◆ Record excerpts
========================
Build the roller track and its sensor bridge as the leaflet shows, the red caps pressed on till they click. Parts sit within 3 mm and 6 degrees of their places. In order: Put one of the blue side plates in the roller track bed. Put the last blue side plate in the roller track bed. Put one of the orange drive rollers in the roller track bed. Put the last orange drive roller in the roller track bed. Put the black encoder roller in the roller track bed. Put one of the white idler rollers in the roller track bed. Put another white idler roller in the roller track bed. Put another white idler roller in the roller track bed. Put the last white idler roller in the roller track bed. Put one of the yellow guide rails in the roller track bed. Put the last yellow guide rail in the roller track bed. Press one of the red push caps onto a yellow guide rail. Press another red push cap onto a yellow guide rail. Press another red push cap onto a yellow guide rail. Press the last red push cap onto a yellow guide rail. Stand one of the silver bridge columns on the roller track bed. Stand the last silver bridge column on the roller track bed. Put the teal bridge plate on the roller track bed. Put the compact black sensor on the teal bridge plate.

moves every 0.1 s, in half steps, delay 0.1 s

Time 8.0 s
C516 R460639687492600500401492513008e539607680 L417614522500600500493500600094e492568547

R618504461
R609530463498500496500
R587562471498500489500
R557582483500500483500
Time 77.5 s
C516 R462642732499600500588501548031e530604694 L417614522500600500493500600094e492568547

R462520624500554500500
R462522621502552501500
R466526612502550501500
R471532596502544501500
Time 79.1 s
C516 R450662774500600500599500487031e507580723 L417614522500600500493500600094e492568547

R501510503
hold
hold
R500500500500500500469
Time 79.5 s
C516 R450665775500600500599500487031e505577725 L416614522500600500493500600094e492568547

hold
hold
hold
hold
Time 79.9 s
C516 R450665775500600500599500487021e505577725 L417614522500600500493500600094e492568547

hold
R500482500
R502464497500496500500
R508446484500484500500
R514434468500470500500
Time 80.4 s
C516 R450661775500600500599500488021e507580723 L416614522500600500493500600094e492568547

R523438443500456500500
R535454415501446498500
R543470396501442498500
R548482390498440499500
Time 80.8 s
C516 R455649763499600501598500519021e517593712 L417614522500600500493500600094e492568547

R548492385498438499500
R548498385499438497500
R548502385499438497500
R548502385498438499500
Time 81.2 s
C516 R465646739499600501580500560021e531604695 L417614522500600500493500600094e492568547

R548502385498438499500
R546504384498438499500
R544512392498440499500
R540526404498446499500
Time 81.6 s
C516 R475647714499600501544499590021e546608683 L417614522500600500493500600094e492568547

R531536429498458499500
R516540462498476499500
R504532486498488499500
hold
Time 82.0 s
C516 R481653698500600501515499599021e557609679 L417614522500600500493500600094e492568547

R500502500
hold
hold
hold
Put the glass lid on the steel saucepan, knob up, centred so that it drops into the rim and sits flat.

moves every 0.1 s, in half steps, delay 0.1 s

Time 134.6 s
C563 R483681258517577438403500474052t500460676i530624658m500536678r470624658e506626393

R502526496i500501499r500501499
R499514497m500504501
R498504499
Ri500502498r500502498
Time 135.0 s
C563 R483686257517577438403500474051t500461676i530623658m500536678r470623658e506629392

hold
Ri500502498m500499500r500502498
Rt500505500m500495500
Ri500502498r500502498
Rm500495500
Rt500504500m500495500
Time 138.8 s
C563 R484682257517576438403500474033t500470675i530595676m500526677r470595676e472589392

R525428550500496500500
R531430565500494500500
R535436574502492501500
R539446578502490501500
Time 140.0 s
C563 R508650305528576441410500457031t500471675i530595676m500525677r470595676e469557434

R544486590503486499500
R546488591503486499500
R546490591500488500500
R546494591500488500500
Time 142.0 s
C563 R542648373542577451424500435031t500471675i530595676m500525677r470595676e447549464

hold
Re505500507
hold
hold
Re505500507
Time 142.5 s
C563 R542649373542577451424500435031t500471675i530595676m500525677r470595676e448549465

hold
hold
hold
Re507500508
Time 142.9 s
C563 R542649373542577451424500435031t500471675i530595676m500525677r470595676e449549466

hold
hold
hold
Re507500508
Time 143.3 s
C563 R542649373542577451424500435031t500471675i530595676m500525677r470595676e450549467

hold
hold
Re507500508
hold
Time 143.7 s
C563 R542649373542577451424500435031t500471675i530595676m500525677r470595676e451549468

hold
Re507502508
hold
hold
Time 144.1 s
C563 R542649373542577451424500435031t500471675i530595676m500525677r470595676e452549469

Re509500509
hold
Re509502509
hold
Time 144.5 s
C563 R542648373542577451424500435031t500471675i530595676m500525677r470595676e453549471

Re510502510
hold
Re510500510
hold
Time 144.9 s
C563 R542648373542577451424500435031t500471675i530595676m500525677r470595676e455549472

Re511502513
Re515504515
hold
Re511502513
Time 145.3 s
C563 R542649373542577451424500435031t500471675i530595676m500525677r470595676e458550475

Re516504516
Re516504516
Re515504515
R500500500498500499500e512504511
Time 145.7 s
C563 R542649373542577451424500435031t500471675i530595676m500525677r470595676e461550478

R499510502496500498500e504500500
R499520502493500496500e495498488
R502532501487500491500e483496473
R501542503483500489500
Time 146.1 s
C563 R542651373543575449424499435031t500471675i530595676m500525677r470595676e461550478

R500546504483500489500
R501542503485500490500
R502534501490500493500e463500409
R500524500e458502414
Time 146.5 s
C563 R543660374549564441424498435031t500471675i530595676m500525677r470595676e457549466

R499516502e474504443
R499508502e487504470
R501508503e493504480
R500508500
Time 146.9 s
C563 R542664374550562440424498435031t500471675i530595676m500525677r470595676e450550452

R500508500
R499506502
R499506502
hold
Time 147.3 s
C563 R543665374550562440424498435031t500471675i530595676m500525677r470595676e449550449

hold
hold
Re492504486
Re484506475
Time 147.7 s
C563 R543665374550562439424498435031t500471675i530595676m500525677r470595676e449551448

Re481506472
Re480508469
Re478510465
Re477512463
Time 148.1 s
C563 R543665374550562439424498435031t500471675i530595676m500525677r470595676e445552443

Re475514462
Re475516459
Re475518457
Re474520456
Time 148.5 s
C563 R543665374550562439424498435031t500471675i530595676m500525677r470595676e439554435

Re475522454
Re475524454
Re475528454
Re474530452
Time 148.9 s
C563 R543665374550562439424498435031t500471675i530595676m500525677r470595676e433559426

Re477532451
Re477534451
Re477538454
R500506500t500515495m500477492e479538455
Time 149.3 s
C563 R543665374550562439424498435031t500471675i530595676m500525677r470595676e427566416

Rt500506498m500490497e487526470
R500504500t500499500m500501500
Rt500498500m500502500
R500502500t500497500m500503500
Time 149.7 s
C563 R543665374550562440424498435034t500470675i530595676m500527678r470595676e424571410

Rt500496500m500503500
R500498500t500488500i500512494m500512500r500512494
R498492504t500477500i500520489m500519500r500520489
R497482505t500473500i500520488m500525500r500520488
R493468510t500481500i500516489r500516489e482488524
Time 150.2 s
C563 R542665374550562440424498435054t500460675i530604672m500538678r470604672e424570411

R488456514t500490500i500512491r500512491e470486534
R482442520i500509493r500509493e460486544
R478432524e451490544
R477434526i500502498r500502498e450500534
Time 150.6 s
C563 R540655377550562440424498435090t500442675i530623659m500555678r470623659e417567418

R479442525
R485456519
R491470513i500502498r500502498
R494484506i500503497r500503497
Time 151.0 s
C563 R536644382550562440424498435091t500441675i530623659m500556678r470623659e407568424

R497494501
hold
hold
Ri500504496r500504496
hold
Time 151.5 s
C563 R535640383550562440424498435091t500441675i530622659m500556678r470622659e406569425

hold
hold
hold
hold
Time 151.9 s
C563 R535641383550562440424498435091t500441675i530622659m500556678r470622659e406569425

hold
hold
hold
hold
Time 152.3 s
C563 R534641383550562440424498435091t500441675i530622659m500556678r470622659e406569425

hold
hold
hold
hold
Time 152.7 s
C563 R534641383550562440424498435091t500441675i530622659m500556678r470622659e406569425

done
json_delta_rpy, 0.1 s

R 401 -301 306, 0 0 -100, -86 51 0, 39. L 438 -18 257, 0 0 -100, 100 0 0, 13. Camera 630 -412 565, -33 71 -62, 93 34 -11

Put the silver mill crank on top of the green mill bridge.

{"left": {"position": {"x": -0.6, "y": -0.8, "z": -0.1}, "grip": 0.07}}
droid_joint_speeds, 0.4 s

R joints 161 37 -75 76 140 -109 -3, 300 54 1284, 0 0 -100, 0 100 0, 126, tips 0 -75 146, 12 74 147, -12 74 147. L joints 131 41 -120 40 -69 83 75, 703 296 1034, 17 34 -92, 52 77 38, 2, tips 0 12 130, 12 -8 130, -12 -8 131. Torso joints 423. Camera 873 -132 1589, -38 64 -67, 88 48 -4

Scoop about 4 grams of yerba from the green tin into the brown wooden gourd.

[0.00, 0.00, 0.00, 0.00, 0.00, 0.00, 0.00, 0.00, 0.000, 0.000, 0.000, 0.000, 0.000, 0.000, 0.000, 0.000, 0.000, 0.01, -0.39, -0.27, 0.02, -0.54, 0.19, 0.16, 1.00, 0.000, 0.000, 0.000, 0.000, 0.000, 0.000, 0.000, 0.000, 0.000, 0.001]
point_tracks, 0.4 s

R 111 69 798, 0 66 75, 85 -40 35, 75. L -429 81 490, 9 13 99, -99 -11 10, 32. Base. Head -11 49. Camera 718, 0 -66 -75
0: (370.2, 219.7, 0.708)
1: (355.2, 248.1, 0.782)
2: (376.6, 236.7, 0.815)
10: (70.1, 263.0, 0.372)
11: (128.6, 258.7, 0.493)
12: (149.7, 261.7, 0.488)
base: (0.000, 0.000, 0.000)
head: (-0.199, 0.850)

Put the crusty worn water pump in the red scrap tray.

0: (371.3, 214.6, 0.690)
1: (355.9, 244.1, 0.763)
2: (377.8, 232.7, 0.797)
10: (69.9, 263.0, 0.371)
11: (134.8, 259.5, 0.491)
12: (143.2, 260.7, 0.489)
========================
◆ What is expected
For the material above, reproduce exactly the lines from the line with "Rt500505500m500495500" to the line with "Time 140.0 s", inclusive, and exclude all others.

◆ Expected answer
Rt500505500m500495500
Ri500502498r500502498
Rm500495500
Rt500504500m500495500
Time 138.8 s
C563 R484682257517576438403500474033t500470675i530595676m500526677r470595676e472589392

R525428550500496500500
R531430565500494500500
R535436574502492501500
R539446578502490501500
Time 140.0 s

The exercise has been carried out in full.